Various central nervous system-penetrant antibiotics are bactericidal in vitro and in vivo against the causative agent of Lyme neuroborreliosis (LNB), Borrelia burgdorferi. These antibiotics are routinely used clinically to treat LNB, but their relative efficacy is not clear.
To assess the effects of antibiotics for the treatment of LNB.
On 25 October 2016 we searched the Cochrane Neuromuscular Specialised Register, the Cochrane Central Register of Controlled Trials (CENTRAL), MEDLINE, and Embase. We searched clinical trial registers on 26 October 2016. We reviewed the bibliographies of the randomized trials identified and contacted the authors and known experts in the field to identify additional published or unpublished data. There were no language restrictions when searching for studies.
Randomized clinical trials of antibiotic treatment of LNB in adults and children that compared any antibiotic treatment, including combinations of treatments, versus any other treatment, placebo, or no treatment. We excluded studies of entities considered as post-Lyme syndrome.
We used standard methodological procedures expected by Cochrane.
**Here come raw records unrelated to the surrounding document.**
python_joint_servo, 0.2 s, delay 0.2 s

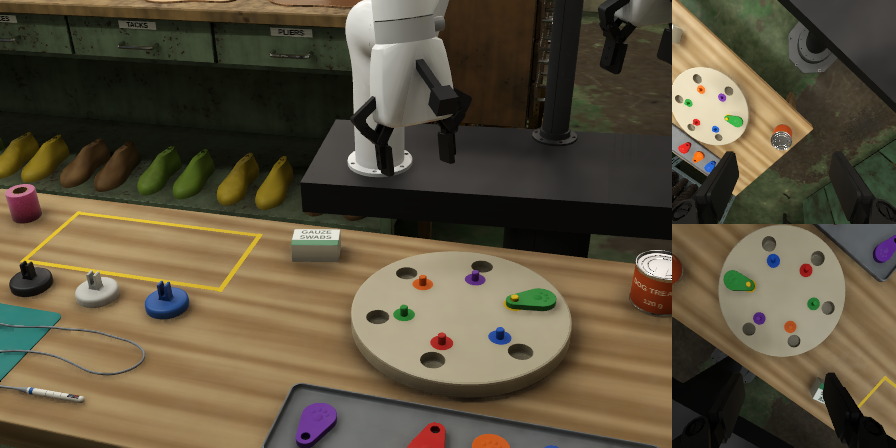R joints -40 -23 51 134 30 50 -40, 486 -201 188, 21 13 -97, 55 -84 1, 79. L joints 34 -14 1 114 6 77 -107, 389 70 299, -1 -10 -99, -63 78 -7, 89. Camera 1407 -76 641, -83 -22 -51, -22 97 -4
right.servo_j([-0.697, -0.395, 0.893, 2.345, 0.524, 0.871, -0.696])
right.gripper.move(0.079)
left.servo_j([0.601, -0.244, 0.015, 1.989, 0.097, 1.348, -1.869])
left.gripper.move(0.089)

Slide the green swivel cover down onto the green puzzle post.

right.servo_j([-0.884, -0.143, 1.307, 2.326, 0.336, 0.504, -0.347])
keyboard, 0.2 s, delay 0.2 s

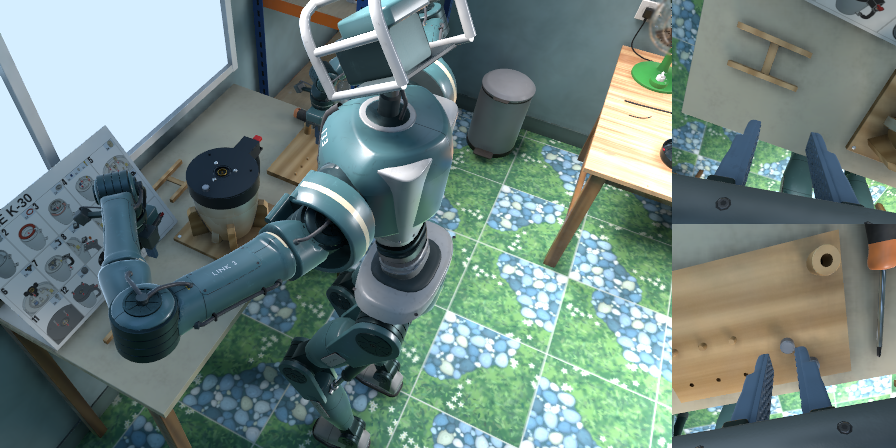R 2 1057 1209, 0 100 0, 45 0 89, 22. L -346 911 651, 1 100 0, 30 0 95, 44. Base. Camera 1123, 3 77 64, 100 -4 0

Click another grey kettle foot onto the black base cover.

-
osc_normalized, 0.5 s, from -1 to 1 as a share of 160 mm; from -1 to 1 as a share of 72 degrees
We identified seven randomized studies involving 450 European participants with LNB for inclusion in this systematic review. We found no trials conducted in the United States. Marked heterogeneity among these studies prevented meta-analysis. None of the studies included a placebo control on the initial antibiotic treatment, and only one was blinded. None were delayed-start studies. All were active comparator studies, and most were not adequately powered for non-inferiority comparison. The trials investigated four antibiotics: penicillin G and ceftriaxone in four studies, doxycycline in three studies, and cefotaxime in two studies. One study tested a three-month course of oral amoxicillin versus placebo following initial treatment with intravenous ceftriaxone. One study was limited to children. The trials measured efficacy using heterogeneous physician- or patient-reported outcomes, or both. In some cases cerebrospinal fluid analysis was included as an indirect biomarker of disease and outcome. None of the studies reported on our proposed primary outcome, 'Improvement in a measure of overall disability in the long term (three or more months).' None of the trials revealed any between-group differences in symptom resolution in response to active treatment. In general, treatment was tolerated well. The quality of adverse event reporting, however, was low.